Default: /etc/httpd/conf/plesk.conf.d/vhosts/*.conf
Default private key - MESSENGER_HTTPS_KEY
The following options can be specified to provide a default fallback certificate to be used if either SNI is not supported or a hosted domain does not have an SSL certificate.
If a fallback is not provided, one of the certs obtained from MESSENGER_HTTPS_CONF will be used.
Default: /etc/pki/tls/private/localhost.key
Default certificate - MESSENGER_HTTPS_CRT
The following options can be specified to provide a default fallback certificate to be used if either SNI is not supported or a hosted domain does not have an SSL certificate.
If a fallback is not provided, one of the certs obtained from MESSENGER_HTTPS_CONF will be used.
Default: /etc/pki/tls/certs/localhost.crt
HTML message port - MESSENGER_HTML
The port that will receive the HTML message. You should configure this port to be greater than 1023 and different from
the TEXT port. Do NOT enable access to this port in TCP_IN.
Default: 8888 Range: 1023-65535
HTML ports redirected - MESSENGER_HTML_IN
The HTML ports (comma separated) that will be redirected for the blocked IP address. If you are using per application
blocking (LF_TRIGGER) then only the relevant block port will be redirected to the messenger port.
Default: 80,7080,8880
TEXT message port - MESSENGER_TEXT
The port that will receive the TEXT message. You should configure this port to be greater than 1023 and different from
the HTML port. Do NOT enable access to this port in TCP_IN.
Default: 8889 Range: 1023-65535
TEXT ports redirected - MESSENGER_TEXT_IN
The TEXT ports that will be redirected for the blocked IP address. If you are using per application blocking
(LF_TRIGGER) then only the relevant block port will be redirected to the messenger port.
Default: 21
Recaptcha site key - RECAPTCHA_SITEKEY
The RECAPTCHA options provide a way for end-users that have blocked themselves in the firewall to unblock themselves.

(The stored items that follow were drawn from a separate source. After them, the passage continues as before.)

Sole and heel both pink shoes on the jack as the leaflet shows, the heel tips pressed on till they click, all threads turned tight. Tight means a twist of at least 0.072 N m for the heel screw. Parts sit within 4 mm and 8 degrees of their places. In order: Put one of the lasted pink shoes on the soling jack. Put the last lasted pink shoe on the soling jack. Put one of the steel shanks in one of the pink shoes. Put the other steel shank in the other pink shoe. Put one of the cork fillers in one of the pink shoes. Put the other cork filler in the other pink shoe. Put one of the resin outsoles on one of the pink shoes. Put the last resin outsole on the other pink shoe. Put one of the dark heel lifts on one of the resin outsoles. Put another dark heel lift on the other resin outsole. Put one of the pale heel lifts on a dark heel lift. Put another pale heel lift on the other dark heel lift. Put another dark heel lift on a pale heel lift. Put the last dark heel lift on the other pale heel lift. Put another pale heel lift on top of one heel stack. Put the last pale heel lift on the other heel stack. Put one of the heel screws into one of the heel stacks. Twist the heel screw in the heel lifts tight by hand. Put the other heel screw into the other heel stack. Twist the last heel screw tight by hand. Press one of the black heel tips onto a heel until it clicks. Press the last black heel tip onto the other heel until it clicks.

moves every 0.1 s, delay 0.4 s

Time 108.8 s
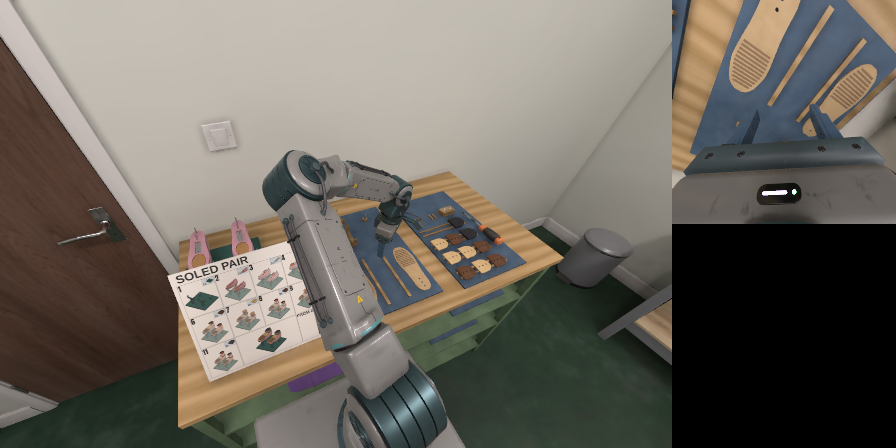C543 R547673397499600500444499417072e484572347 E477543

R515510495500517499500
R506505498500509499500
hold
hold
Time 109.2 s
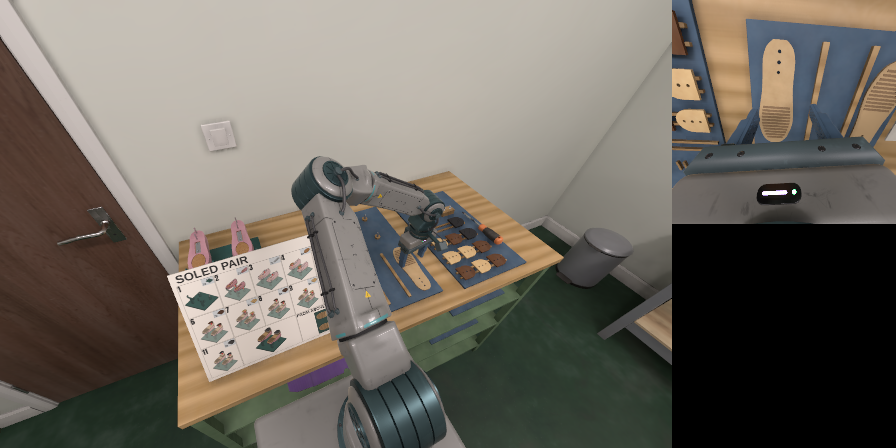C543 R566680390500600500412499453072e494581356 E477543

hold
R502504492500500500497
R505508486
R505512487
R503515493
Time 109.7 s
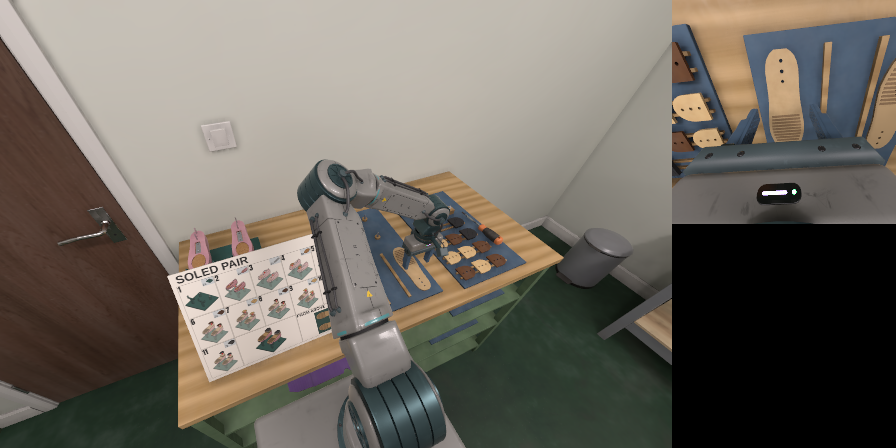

A valid Google ReCAPTCHA (v2) is required for this feature from: https://www.google.com/recaptcha/intro/index.html
This feature requires the installation of the LWP::UserAgent perl module. Note: An unblock will fail if the end-users IP is located in a netblock, blocklist or CC_* deny entry
Default: empty
Recaptcha secret - RECAPTCHA_SECRET
When configuring a new reCAPTCHA API key set, you must ensure that the option for Domain Name Validation is unticked so that the same reCAPTCHA can be used for all domains hosted on the server.
lfd then checks that the hostname of the request resolves to an IP on this server.
Default: empty
Recaptcha NAT - RECAPTCHA_NAT
If the server uses NAT then resolving the hostname to hosted IPs will likely not succeed.
In that case, the external IP addresses must be listed as comma separated list here.
Default: empty
Juggernaut Firewall -> Settings -> Messenger Service and enter the site and secret keys under the reCAPTCHA site key and reCAPTCHA secret settings.